Aqil Jamal, chief technologist of the carbon management division at Saudi Aramco’s R&D centre, talks to Buzz about the complementarity of CCS and hydrogen production and about the future uses for carbon dioxide and hydrogen.

Q&A with Aqil Jamal, Chief Technologist, Carbon Management Division, Research & Development Centre

When did Saudi Aramco start investing in Carbon Capture and Storage (CCS) and how much progress have you made since then?

Aqil Jamal, Chief Technologist, Carbon Management Division, Research & Development Centre

We have been working on CCS for quite some time. In the early 1980s, when we were still flaring associated gas, there was a decision made at the highest level to invest in gas systems which reduced flaring almost to zero. Currently we are flaring well below 1% of the gas we produce. We are one of the best performing oil and gas majors. We have avoided the emission of 80 to 100 million tons of CO2 per year as a result of this decision.

“We are looking at various ways to capture the CO2 and to convert it into useful products.”
Aqil Jamal, Chief Technologist, Carbon Management Division, Research & Development Centre

About the year 2011, we started our first mobile carbon-capture demonstration in a Ford F-150 truck. We wanted to demonstrate that there are solutions for reducing carbon emissions from automobiles. We were able to reduce 10% of the CO2 emissions. In 2013, we then demonstrated CCS in a passenger car, compacting the system to achieve a 30% reduction. Now we are working on an initiative where we will demonstrate on an 18-wheeler truck how we could potentially capture about 50% of the CO2 emitted.

Combating climate change implies reducing emissions as well as implementing abatement measures that can absorb CO2

The question now is how to put the CO2 captured to the best use. CO2 is the most oxidized form of carbon. We are looking at various ways to capture the CO2 and to convert it into useful products.

A notable example is our acquisition in 2016 of Converge polyol technology from Novomer. The technology converts CO2 to polyols that are composed of up to 40-50% CO2 by weight. The global usage of polyols is dominated by foam applications, both flexible and rigid. The Converge material is also used for coatings, adhesives, sealants and elastomers.

We consider CO2 not just as waste but as feedstock. That is our emissions-to-value strategy.

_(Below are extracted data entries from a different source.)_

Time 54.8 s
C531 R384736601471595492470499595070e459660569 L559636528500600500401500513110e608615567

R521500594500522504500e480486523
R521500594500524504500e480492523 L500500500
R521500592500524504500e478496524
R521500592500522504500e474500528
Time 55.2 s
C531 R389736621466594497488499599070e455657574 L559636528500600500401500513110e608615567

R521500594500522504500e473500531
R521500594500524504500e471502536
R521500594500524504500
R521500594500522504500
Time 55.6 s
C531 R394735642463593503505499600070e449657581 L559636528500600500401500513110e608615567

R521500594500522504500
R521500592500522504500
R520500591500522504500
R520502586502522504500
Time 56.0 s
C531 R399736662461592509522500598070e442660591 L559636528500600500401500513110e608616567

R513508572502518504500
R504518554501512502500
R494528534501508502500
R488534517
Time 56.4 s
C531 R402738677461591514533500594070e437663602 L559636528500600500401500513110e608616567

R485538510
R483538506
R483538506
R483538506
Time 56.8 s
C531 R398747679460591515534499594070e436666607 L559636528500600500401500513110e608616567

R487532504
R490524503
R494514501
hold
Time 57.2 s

Elastomers are a natural or synthetic polymer with elastic properties like rubber

What other applications for CO2 are you exploring?

We have made a major investment – in the order of hundreds of millions of dollars – in a pilot project in which we are injecting 800,000 tons per year of CO2 in four injection wells and four production wells for Enhanced Oil Recovery (EOR). This is heavily instrumented. It is one of its kind in the region. The data we are generating could be utilized by companies who need CO2-based EOR.

Coatings are an example of other products that can be made from captured CO2

Another investment that we have made is in CO2 capture and utilization. The solutions for CO2 utilization will come from materials science and investment in fundamental research. In 2013, we opened a centre fully dedicated to carbon-management-related research located at the campus of The Korean Advanced Institute of Science and Technology. More than 100 faculty members and doctoral and post-doctoral researchers are currently working on long-term solutions for CO2 utilization.

We are now nearing the pilot stage for CO2-to-cement technology. This came out of our investment in Korea. will be demonstrating that CO2 could be used for curing pre-cast cement. About 20% by weight of this cement could potentially be CO2. The cement material that is produced, as a result of CO2 curing, not only permanently stores the CO2: it also has better properties in terms of mechanical strength and durability.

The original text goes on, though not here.